The report considers these companies as the best vehicles to capture the growth potential of the tokenization theme. For example, MicroStrategy’s massive Bitcoin holdings make its stock price highly correlated with Bitcoin’s price movements, seen as a “proxy investment” for institutional access to Bitcoin.

Price Projection

According to Gate market data, as of January 9, 2026, Bitcoin’s trading price is approximately $91,263.5, up 0.18% within 24 hours. This price still has about a 28% gap from the all-time high of $126,272 set in 2025. Market analysis suggests that the current level is at a critical technical and psychological threshold.

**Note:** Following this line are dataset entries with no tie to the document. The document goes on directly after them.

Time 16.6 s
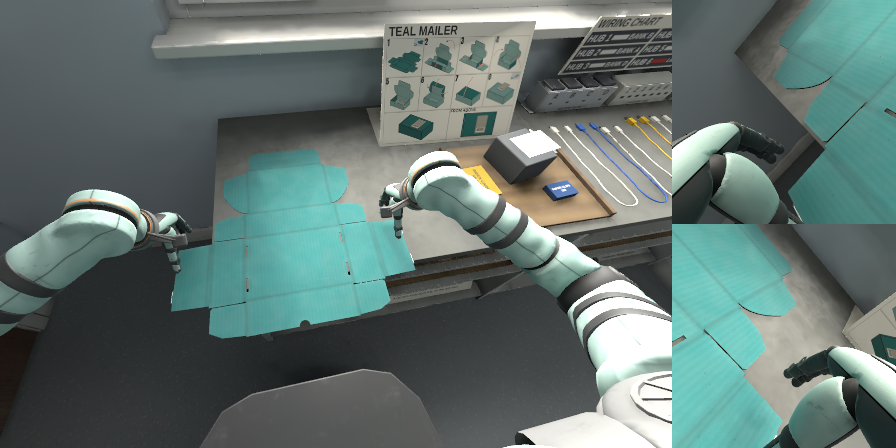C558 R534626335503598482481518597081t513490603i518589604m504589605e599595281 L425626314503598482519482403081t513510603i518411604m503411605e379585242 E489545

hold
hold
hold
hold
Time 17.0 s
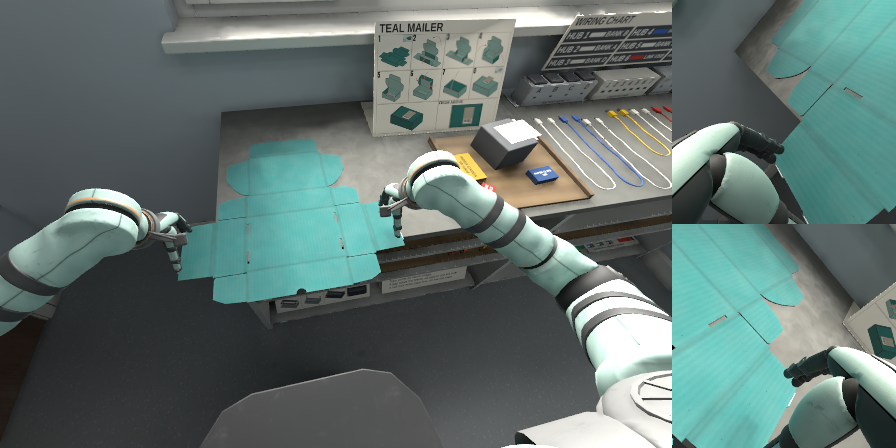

From Bernstein’s target price perspective, their forecast implies about 64% upside from current levels to the end of 2026 (to $150,000), and about 119% upside to the end of 2027 (to $200,000). Supporting this optimistic outlook, besides the super cycle mentioned earlier, are long-term trends such as governments (e.g., the US establishing strategic Bitcoin reserves) and corporations continuously including Bitcoin in their balance sheets, creating structural new demand.

As of January 9, 2026, Bitcoin’s price consolidates above $91,000 on the Gate trading platform. Market focus has shifted from fear of the bottom to anticipation of the future. Bernstein’s report concludes by reaffirming its long-term belief spanning a decade: the ultimate target price for Bitcoin is $1,000,000 by 2033. Analysts believe that as more sovereign funds and multinational corporations join the allocation, Bitcoin is evolving from a highly volatile emerging asset into a “predictable demand” store of value in the digital age.